There are four capital gains tax (CGT) concessions available for small businesses. The concessions reduce the capital gain on business assets that must be included in a taxpayer’s assessable income.
The four concessions are: small business 15-year exemption, active asset, small business 50% active asset reduction, small business retirement exemption, and small business rollover.
The small business retirement exemption concession can exempt a capital gain on a business asset up to a lifetime retirement exemption limit of $500,000. An individual’s $500,000 limit is reduced by any previous amounts they have chosen to be exempt under the retirement exemption.
To qualify for this exemption the basic conditions that apply to all the CGT small business concessions must be met. These include that the taxpayer is either a small business entity (i.e. turnover less than $2 million, or has net assets less than $6 million).
If you are under 55 years old just before you choose the retirement exemption, then the exempt amount (which is the amount chosen to be exempt so it’s not taxable) needs to be contributed into a complying superannuation fund.

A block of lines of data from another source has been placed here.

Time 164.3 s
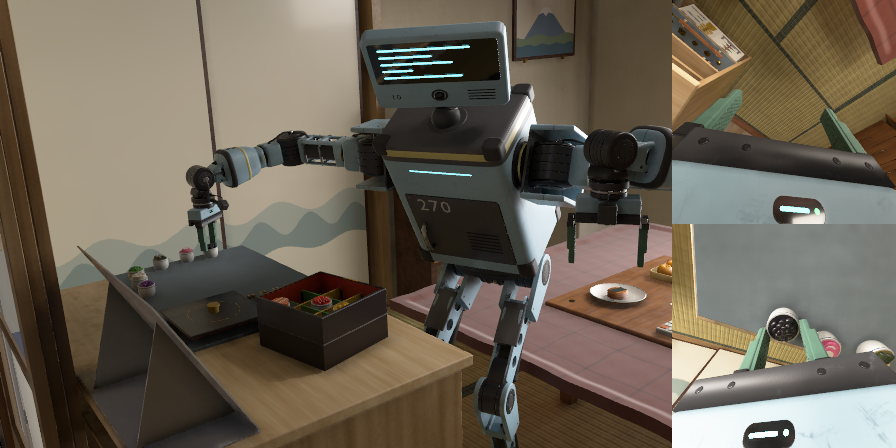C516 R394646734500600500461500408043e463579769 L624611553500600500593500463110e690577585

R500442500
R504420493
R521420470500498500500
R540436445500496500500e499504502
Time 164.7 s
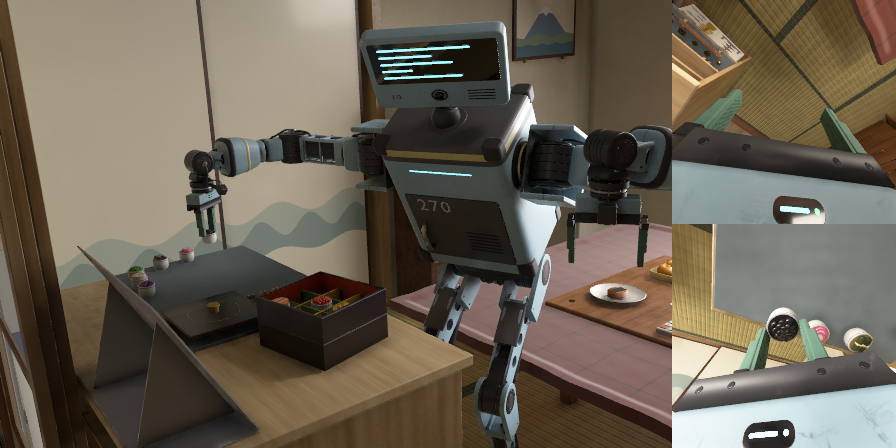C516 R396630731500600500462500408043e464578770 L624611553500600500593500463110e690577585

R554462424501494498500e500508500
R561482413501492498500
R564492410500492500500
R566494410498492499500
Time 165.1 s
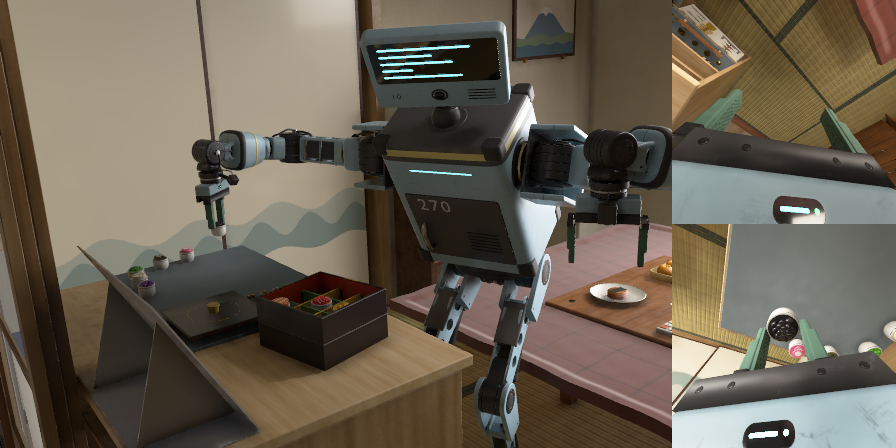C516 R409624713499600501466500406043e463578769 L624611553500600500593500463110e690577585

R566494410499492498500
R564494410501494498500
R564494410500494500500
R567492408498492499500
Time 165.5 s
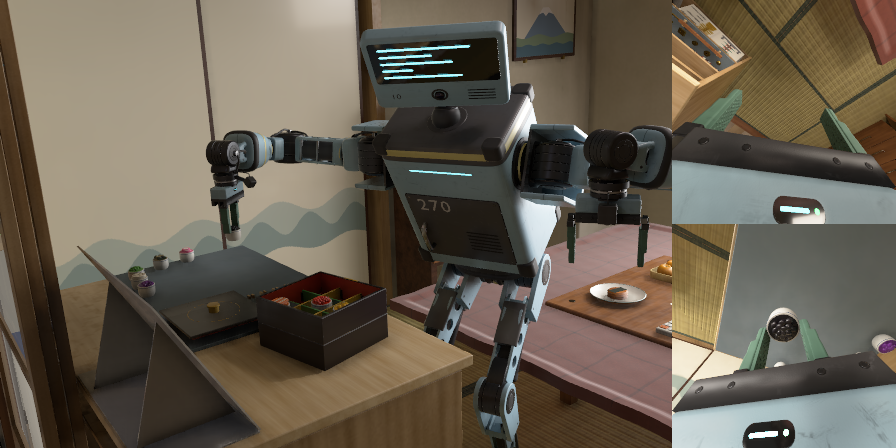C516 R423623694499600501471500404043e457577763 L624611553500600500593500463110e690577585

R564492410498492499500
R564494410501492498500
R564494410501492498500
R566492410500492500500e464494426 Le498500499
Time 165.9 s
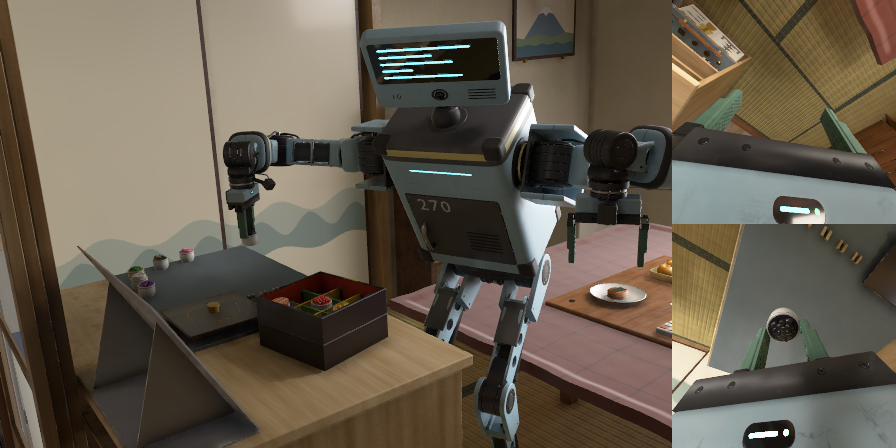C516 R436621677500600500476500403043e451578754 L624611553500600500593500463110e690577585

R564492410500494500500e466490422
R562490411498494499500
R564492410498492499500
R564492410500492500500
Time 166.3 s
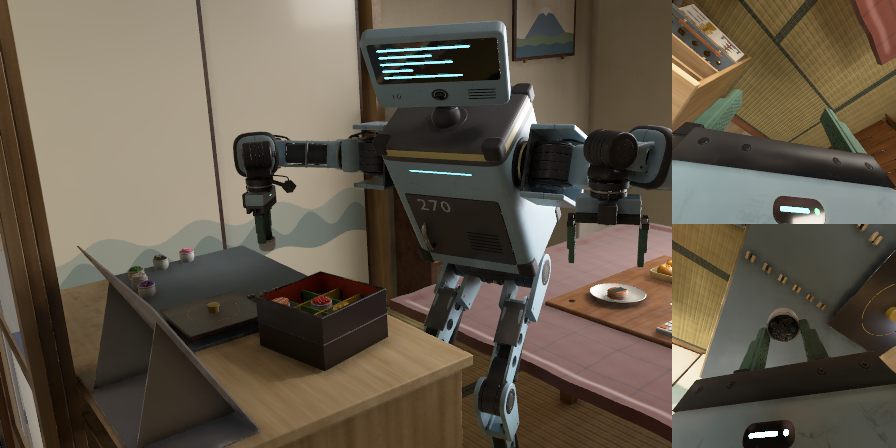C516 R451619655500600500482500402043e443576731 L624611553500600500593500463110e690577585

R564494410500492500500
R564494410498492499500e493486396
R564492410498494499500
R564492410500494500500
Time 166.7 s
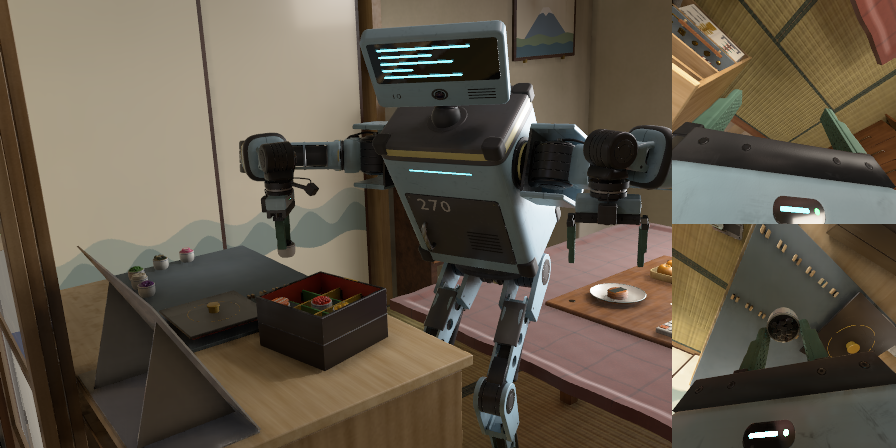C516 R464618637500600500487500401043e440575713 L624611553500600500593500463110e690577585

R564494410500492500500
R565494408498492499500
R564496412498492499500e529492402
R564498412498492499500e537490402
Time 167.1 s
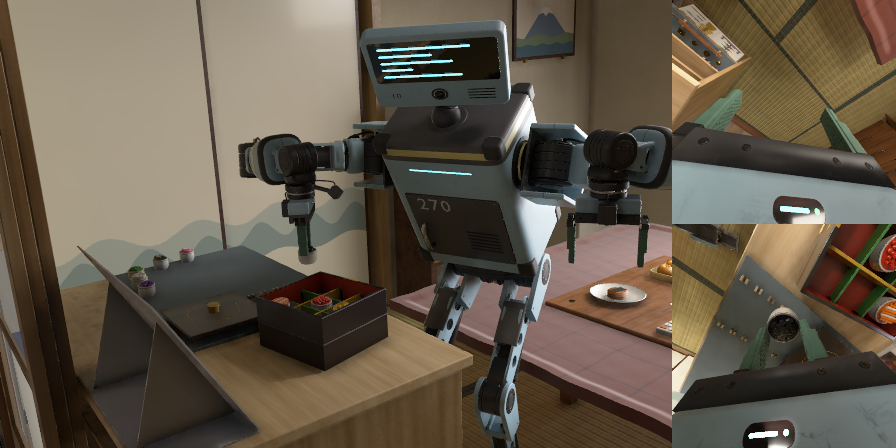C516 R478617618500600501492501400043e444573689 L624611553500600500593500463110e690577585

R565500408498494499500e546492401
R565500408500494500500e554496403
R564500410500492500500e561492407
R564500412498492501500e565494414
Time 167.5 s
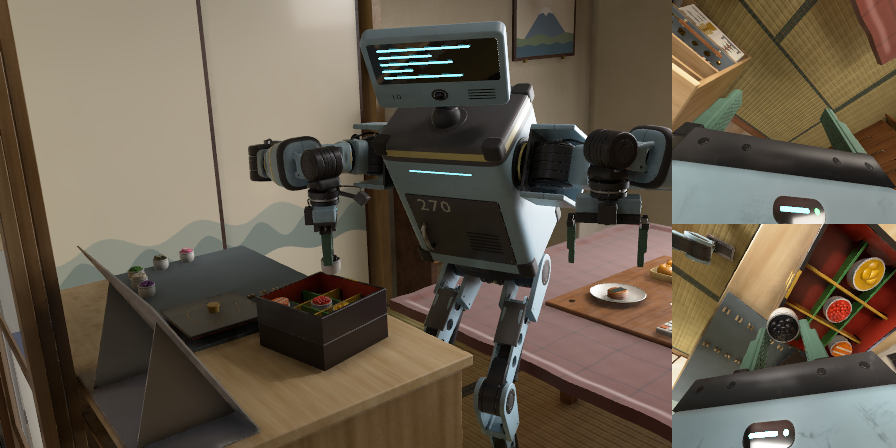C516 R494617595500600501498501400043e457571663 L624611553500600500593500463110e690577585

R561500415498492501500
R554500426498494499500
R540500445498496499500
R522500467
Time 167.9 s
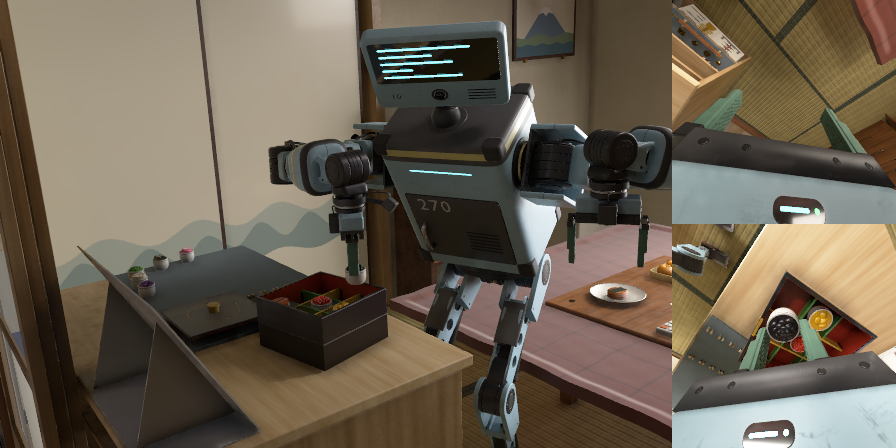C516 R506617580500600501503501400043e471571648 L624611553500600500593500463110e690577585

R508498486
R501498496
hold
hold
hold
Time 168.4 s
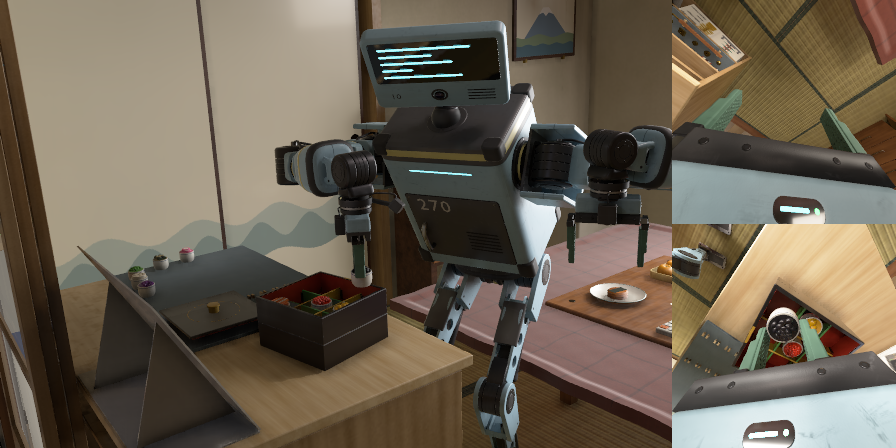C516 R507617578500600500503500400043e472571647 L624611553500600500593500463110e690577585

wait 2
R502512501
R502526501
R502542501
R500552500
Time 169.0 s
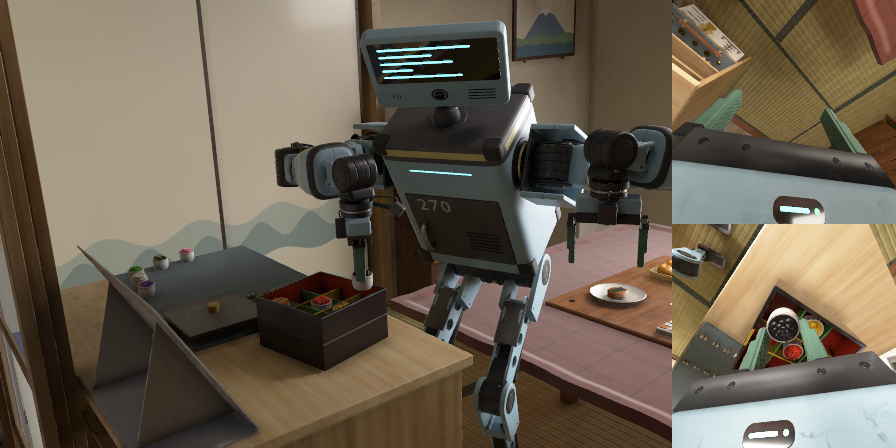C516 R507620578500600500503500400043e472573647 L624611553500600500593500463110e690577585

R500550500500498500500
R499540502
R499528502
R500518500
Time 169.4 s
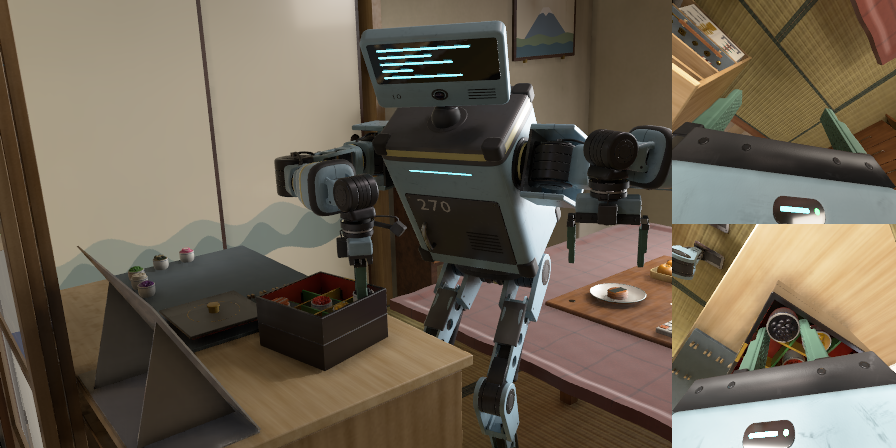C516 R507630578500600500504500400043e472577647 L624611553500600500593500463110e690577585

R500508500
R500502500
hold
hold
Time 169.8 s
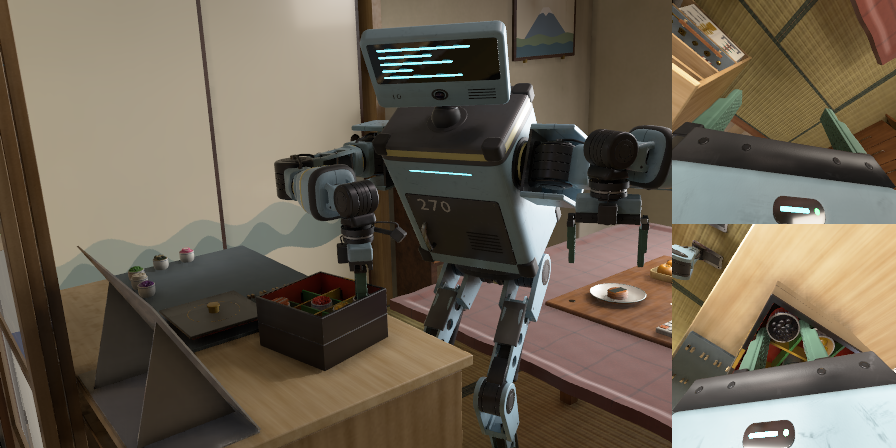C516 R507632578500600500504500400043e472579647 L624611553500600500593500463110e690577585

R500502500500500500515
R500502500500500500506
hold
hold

The exempt amount must be contributed to the complying super fund prior to the date the tax return that includes the capital gain is lodged with the ATO.
If you are aged 55 or more just before choosing to apply the retirement exemption, then the exempt proceeds do not need to be paid into a superannuation fund.
When applying this CGT small business retirement exemption it is not necessary to actually retire or have any intention to retire.